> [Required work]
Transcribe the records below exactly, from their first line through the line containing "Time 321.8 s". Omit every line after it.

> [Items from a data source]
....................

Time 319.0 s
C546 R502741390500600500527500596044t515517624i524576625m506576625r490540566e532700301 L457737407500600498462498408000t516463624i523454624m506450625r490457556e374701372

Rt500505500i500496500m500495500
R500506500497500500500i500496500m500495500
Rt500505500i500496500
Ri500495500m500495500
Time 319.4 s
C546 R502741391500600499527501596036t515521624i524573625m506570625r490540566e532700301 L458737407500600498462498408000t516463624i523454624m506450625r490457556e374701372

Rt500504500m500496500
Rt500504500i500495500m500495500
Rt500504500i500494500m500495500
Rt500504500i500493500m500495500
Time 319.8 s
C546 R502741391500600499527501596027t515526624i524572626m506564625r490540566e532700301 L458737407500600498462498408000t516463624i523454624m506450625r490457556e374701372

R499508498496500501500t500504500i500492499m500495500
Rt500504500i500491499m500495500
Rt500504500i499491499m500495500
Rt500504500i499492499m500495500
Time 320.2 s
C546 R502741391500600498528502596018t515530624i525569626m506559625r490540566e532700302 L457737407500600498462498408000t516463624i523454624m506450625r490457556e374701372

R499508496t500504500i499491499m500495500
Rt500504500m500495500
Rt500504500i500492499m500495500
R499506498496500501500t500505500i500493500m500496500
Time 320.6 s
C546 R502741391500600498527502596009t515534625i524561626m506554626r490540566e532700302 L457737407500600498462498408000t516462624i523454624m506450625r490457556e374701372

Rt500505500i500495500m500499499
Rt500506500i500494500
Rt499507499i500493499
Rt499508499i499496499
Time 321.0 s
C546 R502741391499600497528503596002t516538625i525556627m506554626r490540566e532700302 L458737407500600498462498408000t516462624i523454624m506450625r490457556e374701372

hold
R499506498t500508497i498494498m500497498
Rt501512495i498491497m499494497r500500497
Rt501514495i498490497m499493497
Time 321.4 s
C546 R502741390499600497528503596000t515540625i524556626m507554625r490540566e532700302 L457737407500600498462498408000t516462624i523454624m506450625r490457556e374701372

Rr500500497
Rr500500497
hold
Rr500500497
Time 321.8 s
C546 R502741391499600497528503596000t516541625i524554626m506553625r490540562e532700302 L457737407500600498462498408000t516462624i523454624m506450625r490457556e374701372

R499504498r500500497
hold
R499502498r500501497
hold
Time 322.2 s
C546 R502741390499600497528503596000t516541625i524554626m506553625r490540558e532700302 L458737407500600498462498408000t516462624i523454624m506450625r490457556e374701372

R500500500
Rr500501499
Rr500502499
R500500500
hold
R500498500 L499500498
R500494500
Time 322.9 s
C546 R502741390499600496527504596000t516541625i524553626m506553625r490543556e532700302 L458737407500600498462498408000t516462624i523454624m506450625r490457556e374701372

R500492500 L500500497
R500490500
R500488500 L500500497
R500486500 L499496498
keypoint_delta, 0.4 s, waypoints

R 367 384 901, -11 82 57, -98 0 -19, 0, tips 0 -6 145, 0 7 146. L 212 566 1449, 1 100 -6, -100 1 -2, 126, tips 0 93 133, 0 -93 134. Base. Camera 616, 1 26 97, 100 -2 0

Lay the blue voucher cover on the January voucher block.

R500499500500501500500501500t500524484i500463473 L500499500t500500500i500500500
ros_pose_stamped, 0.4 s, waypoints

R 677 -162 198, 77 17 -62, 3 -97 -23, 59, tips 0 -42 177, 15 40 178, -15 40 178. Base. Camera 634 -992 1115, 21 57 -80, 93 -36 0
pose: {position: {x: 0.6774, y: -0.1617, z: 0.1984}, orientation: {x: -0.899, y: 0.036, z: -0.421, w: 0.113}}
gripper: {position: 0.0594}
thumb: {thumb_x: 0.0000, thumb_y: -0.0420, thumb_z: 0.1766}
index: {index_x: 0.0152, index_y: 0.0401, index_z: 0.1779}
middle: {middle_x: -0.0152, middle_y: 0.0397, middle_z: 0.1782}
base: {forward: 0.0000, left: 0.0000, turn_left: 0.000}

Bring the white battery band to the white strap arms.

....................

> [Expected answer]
Time 319.0 s
C546 R502741390500600500527500596044t515517624i524576625m506576625r490540566e532700301 L457737407500600498462498408000t516463624i523454624m506450625r490457556e374701372

Rt500505500i500496500m500495500
R500506500497500500500i500496500m500495500
Rt500505500i500496500
Ri500495500m500495500
Time 319.4 s
C546 R502741391500600499527501596036t515521624i524573625m506570625r490540566e532700301 L458737407500600498462498408000t516463624i523454624m506450625r490457556e374701372

Rt500504500m500496500
Rt500504500i500495500m500495500
Rt500504500i500494500m500495500
Rt500504500i500493500m500495500
Time 319.8 s
C546 R502741391500600499527501596027t515526624i524572626m506564625r490540566e532700301 L458737407500600498462498408000t516463624i523454624m506450625r490457556e374701372

R499508498496500501500t500504500i500492499m500495500
Rt500504500i500491499m500495500
Rt500504500i499491499m500495500
Rt500504500i499492499m500495500
Time 320.2 s
C546 R502741391500600498528502596018t515530624i525569626m506559625r490540566e532700302 L457737407500600498462498408000t516463624i523454624m506450625r490457556e374701372

R499508496t500504500i499491499m500495500
Rt500504500m500495500
Rt500504500i500492499m500495500
R499506498496500501500t500505500i500493500m500496500
Time 320.6 s
C546 R502741391500600498527502596009t515534625i524561626m506554626r490540566e532700302 L457737407500600498462498408000t516462624i523454624m506450625r490457556e374701372

Rt500505500i500495500m500499499
Rt500506500i500494500
Rt499507499i500493499
Rt499508499i499496499
Time 321.0 s
C546 R502741391499600497528503596002t516538625i525556627m506554626r490540566e532700302 L458737407500600498462498408000t516462624i523454624m506450625r490457556e374701372

hold
R499506498t500508497i498494498m500497498
Rt501512495i498491497m499494497r500500497
Rt501514495i498490497m499493497
Time 321.4 s
C546 R502741390499600497528503596000t515540625i524556626m507554625r490540566e532700302 L457737407500600498462498408000t516462624i523454624m506450625r490457556e374701372

Rr500500497
Rr500500497
hold
Rr500500497
Time 321.8 s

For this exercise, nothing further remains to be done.